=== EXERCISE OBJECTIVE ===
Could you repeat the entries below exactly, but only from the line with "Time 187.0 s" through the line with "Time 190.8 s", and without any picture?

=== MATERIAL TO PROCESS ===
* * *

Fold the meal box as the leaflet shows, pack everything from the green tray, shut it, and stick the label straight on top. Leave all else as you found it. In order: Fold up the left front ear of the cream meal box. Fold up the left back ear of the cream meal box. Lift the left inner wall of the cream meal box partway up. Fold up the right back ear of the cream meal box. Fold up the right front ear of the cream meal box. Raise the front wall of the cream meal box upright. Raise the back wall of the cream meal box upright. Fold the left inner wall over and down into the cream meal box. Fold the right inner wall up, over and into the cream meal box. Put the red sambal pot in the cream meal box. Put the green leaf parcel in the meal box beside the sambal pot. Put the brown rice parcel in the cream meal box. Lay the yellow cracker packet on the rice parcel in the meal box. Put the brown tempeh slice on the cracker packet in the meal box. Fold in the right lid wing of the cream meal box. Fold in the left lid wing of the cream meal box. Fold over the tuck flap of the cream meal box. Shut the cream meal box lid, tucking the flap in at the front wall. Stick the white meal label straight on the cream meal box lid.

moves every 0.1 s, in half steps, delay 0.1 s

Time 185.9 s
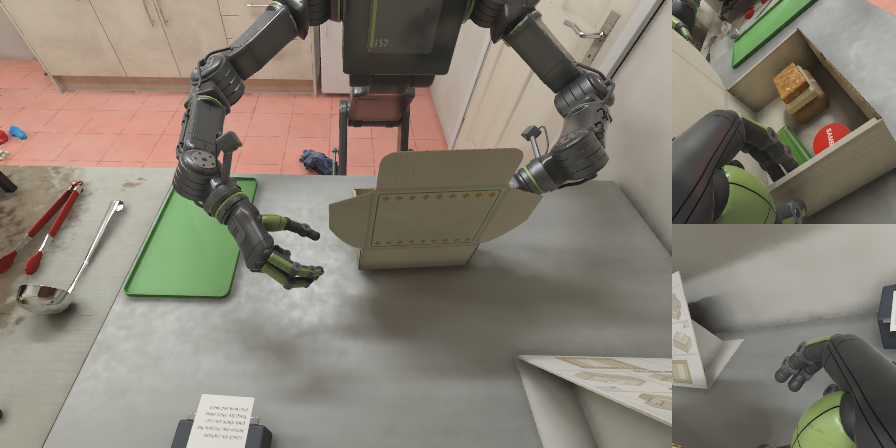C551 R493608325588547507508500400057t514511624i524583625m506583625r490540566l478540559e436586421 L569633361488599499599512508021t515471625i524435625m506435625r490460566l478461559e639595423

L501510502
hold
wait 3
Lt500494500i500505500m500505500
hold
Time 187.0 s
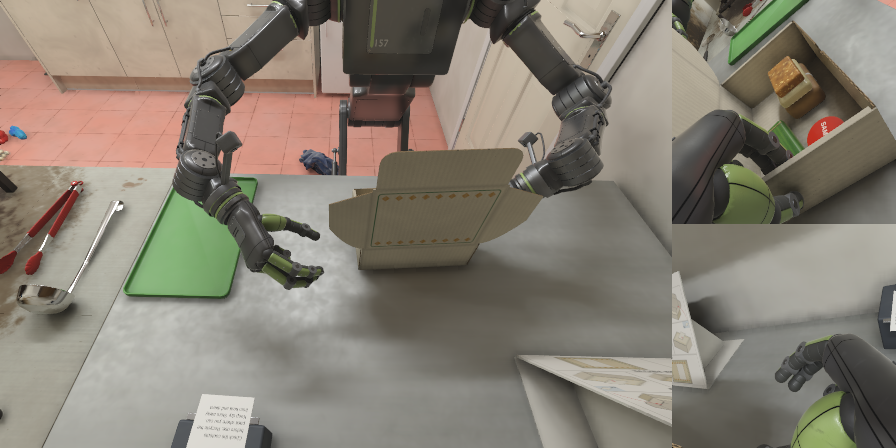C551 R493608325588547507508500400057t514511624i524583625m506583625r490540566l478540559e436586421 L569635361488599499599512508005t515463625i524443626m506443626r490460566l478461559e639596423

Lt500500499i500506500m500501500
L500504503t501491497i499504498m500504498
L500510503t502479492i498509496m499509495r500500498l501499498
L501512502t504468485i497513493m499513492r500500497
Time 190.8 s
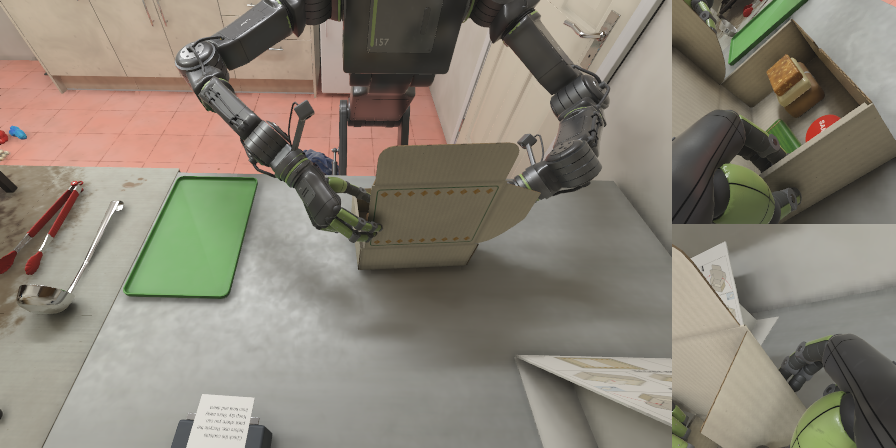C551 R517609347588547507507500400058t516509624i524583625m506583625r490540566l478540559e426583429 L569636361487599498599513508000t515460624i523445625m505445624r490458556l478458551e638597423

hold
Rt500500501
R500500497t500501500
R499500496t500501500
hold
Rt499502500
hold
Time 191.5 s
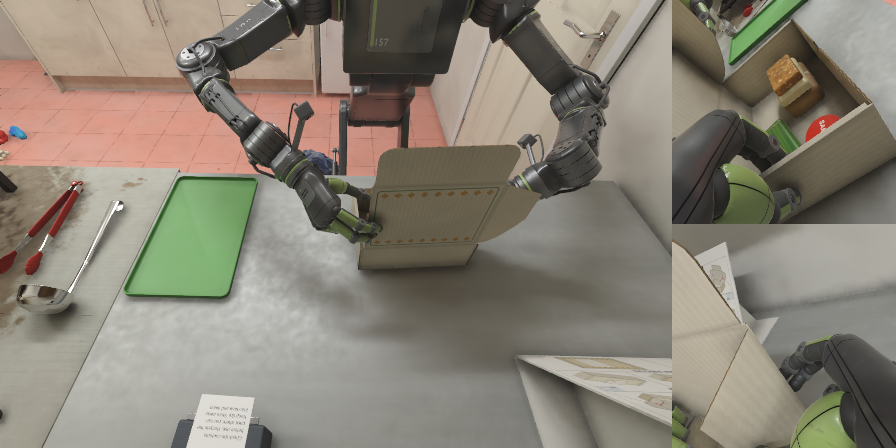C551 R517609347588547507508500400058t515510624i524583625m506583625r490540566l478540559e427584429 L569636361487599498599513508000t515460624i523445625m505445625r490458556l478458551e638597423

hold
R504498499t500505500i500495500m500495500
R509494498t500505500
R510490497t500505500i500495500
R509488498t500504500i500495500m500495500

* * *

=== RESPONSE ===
Time 187.0 s
C551 R493608325588547507508500400057t514511624i524583625m506583625r490540566l478540559e436586421 L569635361488599499599512508005t515463625i524443626m506443626r490460566l478461559e639596423

Lt500500499i500506500m500501500
L500504503t501491497i499504498m500504498
L500510503t502479492i498509496m499509495r500500498l501499498
L501512502t504468485i497513493m499513492r500500497
Time 190.8 s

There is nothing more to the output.